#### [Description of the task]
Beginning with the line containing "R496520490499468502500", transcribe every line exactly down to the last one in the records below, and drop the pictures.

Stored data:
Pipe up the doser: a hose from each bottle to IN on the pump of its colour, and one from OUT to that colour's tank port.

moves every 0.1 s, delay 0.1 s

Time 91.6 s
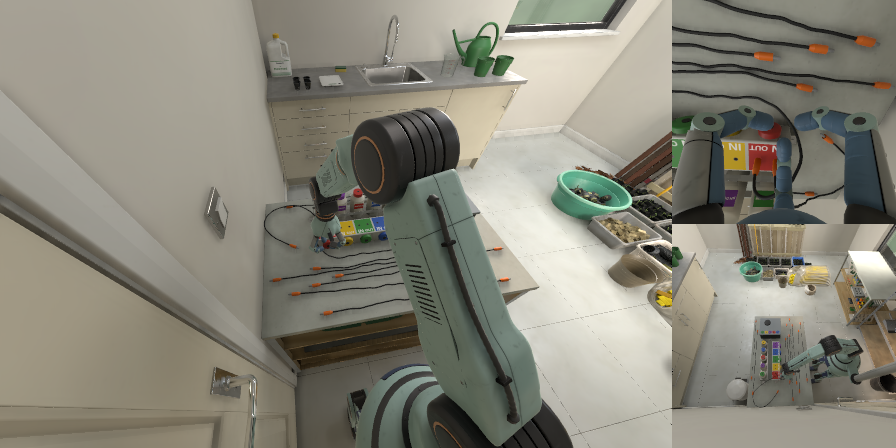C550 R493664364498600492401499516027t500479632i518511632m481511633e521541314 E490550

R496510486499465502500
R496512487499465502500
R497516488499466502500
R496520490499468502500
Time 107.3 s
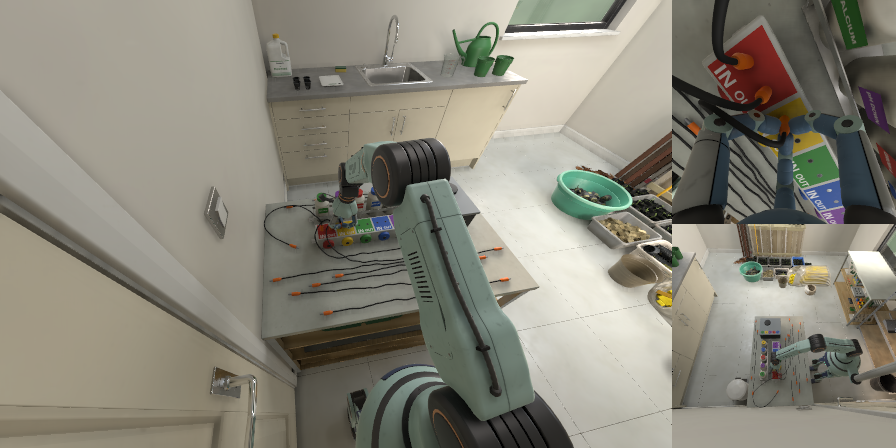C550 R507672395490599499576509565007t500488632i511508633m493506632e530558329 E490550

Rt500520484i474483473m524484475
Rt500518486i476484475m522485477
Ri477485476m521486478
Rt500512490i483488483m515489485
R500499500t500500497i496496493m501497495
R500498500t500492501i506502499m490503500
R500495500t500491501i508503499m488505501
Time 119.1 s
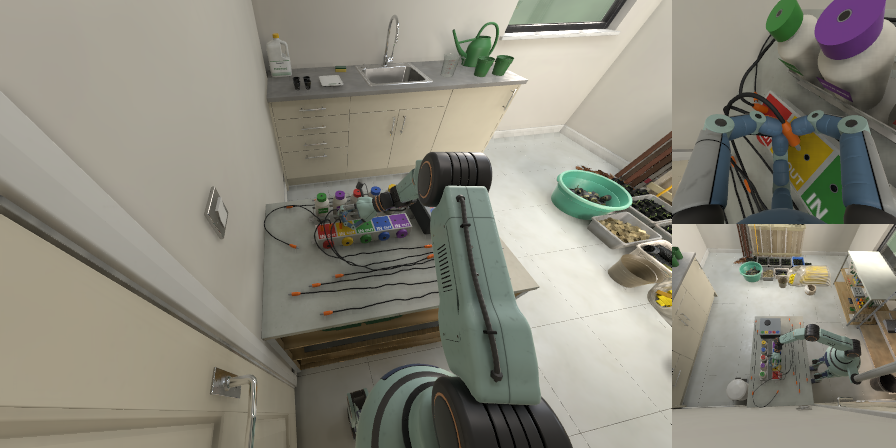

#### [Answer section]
R496520490499468502500
Time 107.3 s
C550 R507672395490599499576509565007t500488632i511508633m493506632e530558329 E490550

Rt500520484i474483473m524484475
Rt500518486i476484475m522485477
Ri477485476m521486478
Rt500512490i483488483m515489485
R500499500t500500497i496496493m501497495
R500498500t500492501i506502499m490503500
R500495500t500491501i508503499m488505501
Time 119.1 s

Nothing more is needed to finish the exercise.